Ex-Bundesliga-Schiedsrichter Amerell wehrt sich gegen schwere Vorwürfe

Der DFB-Funktionär Manfred Amerell steht einem Zeitungsbericht zufolge unter Verdacht, sich einem jungen Referee "genähert zu haben". Der 62-Jährige, der zuletzt als Sprecher des Schiedsrichter-Ausschusses tätig war, weist die Vorwürfe als "haltlos" zurück.
Manfred Amerell: "Da lache ich mich kaputt"

Manfred Amerell: "Da lache ich mich kaputt"

Foto: Thorsten Wagner/ Bongarts/Getty Images for DFB

Hamburg - Am Dienstag wurde bekannt, dass Manfred Amerell "aus gesundheitlichen Gründen" nicht länger als Sprecher des DFB-Schiedsrichter-Ausschusses tätig ist. Einem Bericht der "Frankfurter Rundschau" zufolge könnte der Rückzug des 62-Jährigen jedoch auch andere Gründe haben.

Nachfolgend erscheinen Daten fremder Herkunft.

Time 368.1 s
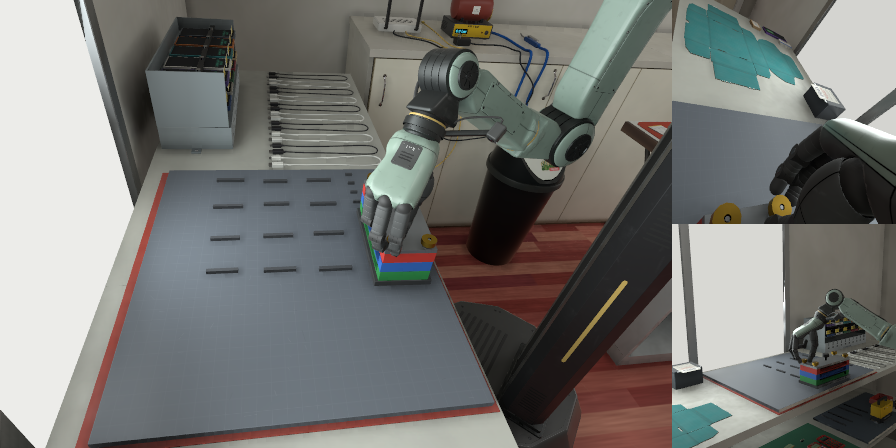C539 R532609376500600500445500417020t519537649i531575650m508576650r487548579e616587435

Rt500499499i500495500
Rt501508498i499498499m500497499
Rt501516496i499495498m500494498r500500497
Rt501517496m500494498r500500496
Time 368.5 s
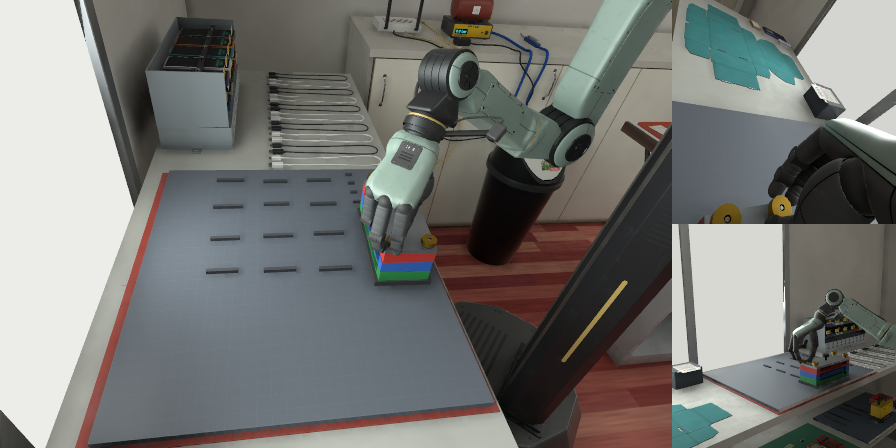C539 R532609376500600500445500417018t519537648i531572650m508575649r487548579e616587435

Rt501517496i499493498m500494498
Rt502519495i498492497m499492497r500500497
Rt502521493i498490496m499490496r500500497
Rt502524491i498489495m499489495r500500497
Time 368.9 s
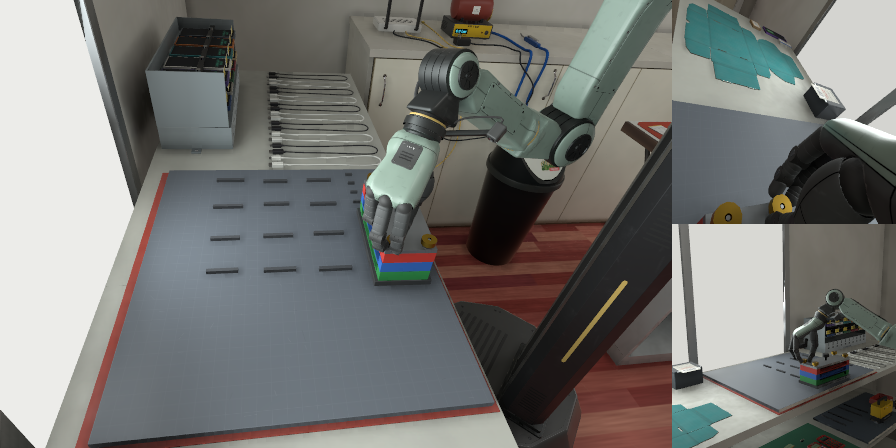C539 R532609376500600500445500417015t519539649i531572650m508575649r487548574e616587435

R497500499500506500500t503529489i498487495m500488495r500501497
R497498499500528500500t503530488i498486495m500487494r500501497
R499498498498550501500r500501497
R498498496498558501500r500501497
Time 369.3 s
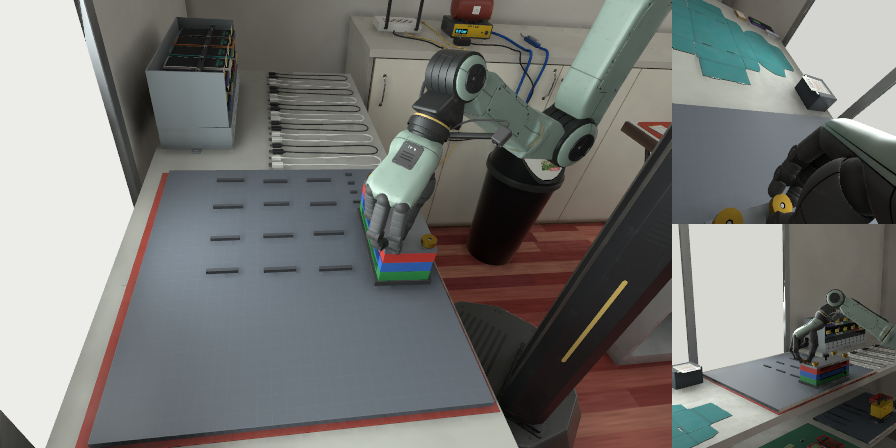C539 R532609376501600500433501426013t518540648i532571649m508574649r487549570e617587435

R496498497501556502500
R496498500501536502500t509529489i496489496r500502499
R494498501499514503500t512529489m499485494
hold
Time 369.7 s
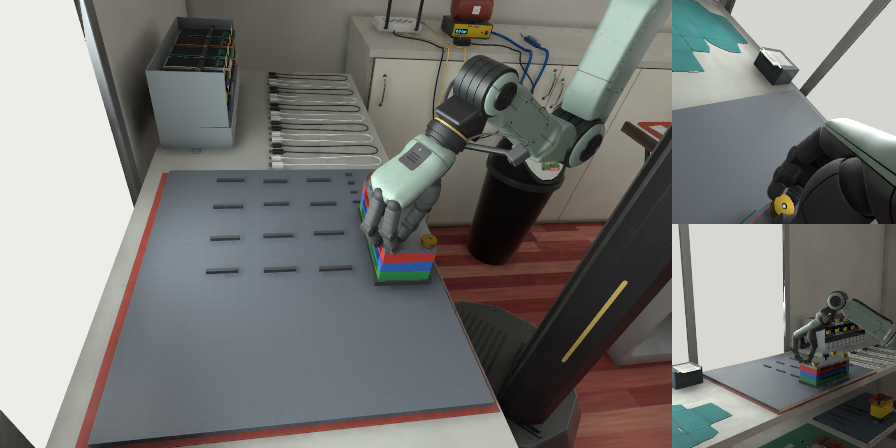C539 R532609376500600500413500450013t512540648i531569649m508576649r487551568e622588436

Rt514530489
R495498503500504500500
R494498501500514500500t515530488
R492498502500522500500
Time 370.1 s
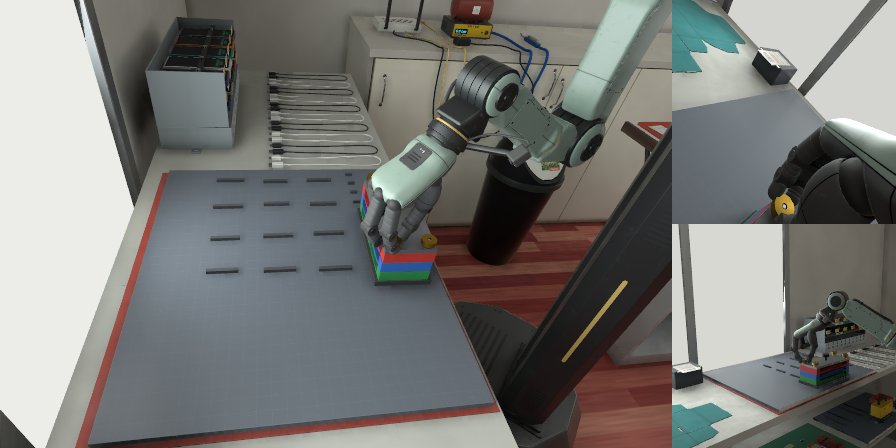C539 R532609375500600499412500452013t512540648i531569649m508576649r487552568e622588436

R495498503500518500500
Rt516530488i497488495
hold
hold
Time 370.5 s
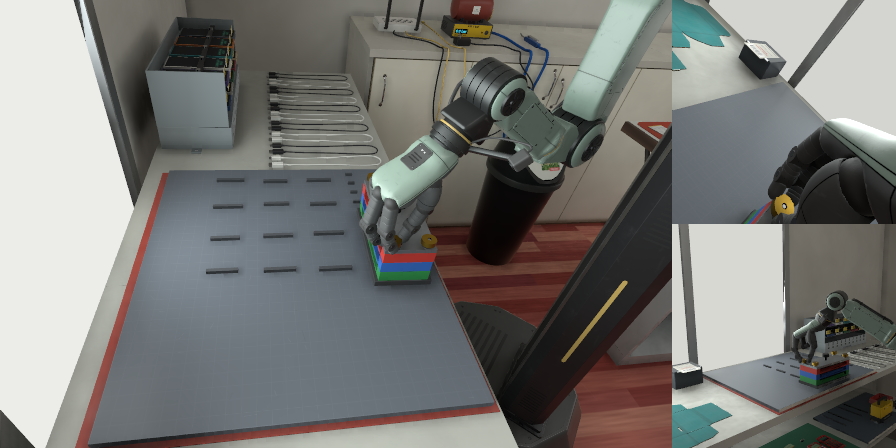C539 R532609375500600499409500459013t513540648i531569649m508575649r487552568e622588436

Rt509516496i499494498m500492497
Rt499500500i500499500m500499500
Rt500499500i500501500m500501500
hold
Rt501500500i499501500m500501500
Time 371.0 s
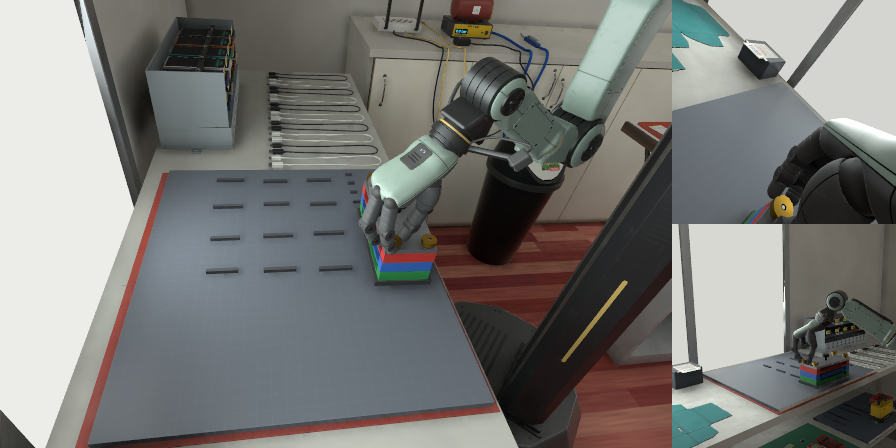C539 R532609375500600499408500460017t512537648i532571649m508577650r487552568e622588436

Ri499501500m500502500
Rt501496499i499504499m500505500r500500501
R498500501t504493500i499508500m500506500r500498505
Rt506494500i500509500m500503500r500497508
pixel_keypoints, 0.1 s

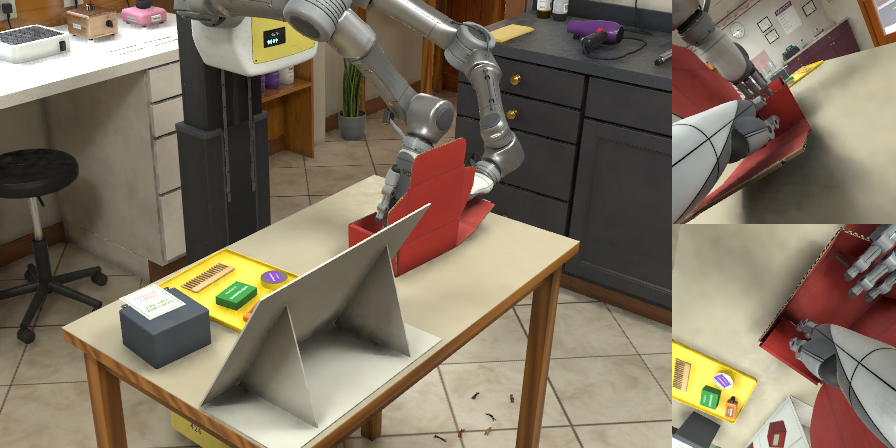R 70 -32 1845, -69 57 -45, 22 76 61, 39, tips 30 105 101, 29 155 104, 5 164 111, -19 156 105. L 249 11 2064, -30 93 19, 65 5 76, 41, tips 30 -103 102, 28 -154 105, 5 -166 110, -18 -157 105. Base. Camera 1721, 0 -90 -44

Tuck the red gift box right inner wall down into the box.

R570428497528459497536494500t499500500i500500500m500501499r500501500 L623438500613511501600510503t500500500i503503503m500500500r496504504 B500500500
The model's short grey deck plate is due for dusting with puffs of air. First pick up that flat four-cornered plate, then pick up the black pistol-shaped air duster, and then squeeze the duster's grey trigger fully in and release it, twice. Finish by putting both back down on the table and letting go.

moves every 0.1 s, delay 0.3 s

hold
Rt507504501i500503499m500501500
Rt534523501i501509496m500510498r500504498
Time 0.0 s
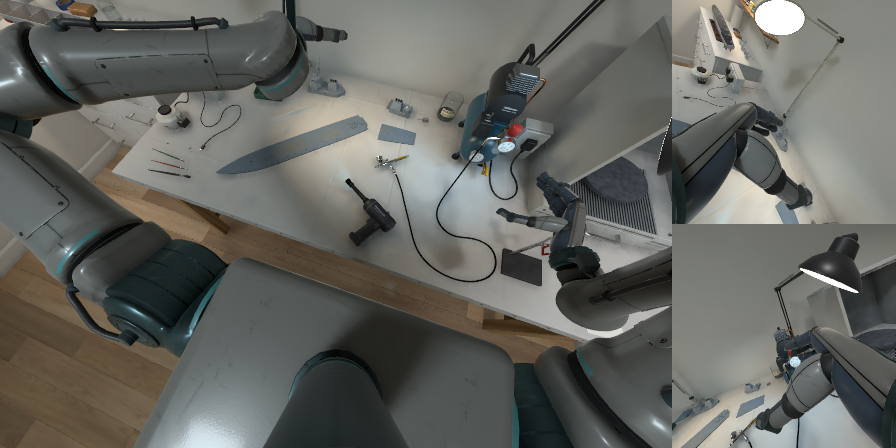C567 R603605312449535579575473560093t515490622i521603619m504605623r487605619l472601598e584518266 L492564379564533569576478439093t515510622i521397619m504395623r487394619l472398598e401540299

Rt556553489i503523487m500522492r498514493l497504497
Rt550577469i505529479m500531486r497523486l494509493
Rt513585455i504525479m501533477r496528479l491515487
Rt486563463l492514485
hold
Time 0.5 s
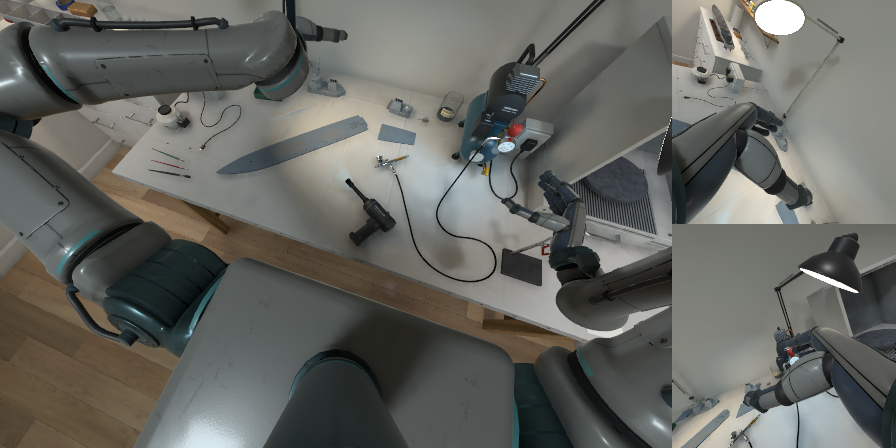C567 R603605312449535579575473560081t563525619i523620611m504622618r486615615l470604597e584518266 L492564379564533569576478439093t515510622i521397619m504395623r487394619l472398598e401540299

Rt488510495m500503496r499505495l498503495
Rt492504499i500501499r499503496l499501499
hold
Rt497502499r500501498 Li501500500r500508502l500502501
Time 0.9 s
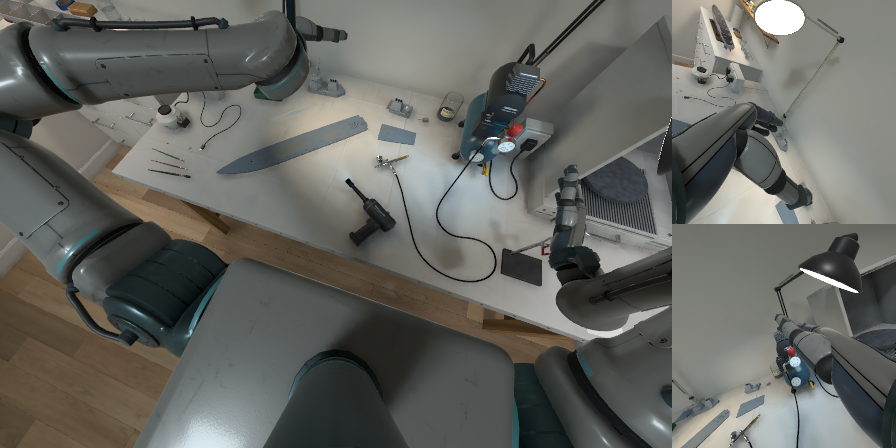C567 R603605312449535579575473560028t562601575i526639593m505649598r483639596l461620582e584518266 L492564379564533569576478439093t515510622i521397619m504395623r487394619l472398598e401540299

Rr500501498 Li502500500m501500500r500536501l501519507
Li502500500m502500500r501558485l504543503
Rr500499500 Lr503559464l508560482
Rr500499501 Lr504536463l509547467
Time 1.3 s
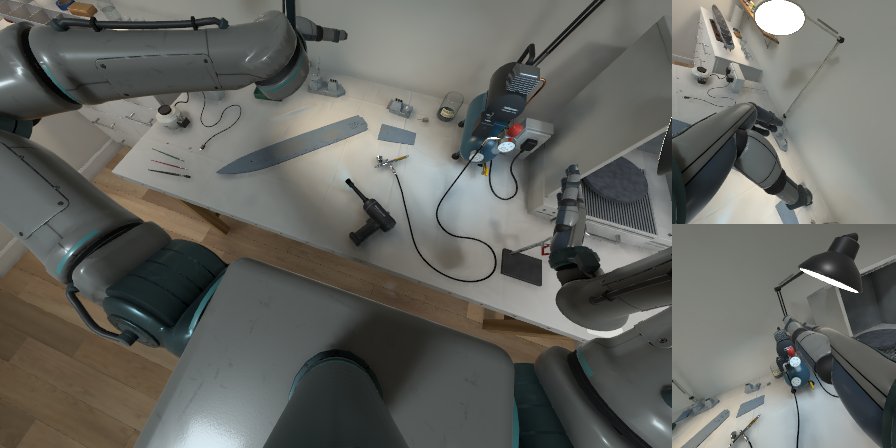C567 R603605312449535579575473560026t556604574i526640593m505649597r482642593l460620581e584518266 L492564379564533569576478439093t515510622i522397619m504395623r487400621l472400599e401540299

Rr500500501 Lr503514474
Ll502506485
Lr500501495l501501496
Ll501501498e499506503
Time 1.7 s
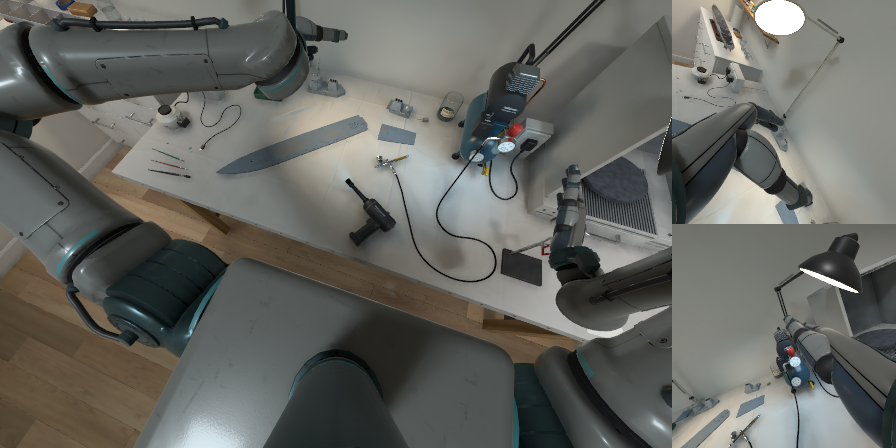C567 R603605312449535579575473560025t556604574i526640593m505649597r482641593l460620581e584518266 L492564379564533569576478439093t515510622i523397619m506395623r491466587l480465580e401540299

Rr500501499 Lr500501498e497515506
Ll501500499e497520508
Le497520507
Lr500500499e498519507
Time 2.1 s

Es werde im DFB geprüft, so heißt es in dem Bericht unter Berufung auf nicht genannte Quellen, "ob und wenn ja, wie intensiv sich Amerell einem jungen Bundesliga-Schiedsrichter genähert hat". Der betroffene Schiedsrichter soll sich im Dezember an den Vorsitzenden des Schiedsrichter-Ausschusses, Volker Roth, gewandt haben. Seit Januar soll DFB-Präsident Zwanziger über den Verdacht informiert sein.

Amerell sagte dem DSF: "Die Vorwürfe sind haltlos und aus der Luft gegriffen und werden von mir zurückgewiesen." Der "Frankfurter Rundschau" sagte er: "Da lache ich mich kaputt." Eigenen Angaben zufolge hat Amerell inzwischen einen Anwalt beauftragt, der noch am Mittwoch eine Erklärung abgeben soll.

Amerell hatte Zwanziger gebeten, ihn "aus gesundheitlichen Gründen vorläufig von seinen umfangreichen Tätigkeiten im DFB-Schiedsrichter-Ausschuss zu entbinden". Dieser Bitte sei entsprochen worden, teilte der DFB mit. Die Verbands-Schiedsrichter wurden am Montag darüber informiert.

In einer Mitteilung des DFB heißt es: "Es geht jetzt allein darum, den Fall mit allem Nachdruck, größter Sorgfalt und hohem Verantwortungsbewusstsein zu prüfen. Vorverurteilung ist dabei ebenso unangebracht wie Verharmlosung". In dem Schreiben bittet der für das Schiedsrichterwesen zuständige DFB-Direktor Stefan Hans um einen vorsichtigen Umgang mit dem Thema: "Mit Rücksicht auf die Personen können wir zum jetzigen Zeitpunkt keine weiteren Aussagen machen."

Amerell war in den achtziger und neunziger Jahren Schiedsrichter in der Bundesliga. Nach dem Ende seiner aktiven Laufbahn übte er beim DFB verschiedene Ämter aus. Laut "Frankfurter Rundschau" war er für die Ansetzung der Unparteiischen in Regionallligen und der A-Jugend-Bundesliga verantwortlich - und damit auch für die Förderung des Schiedsrichters, der nun die schweren Vorwürfe erhebt.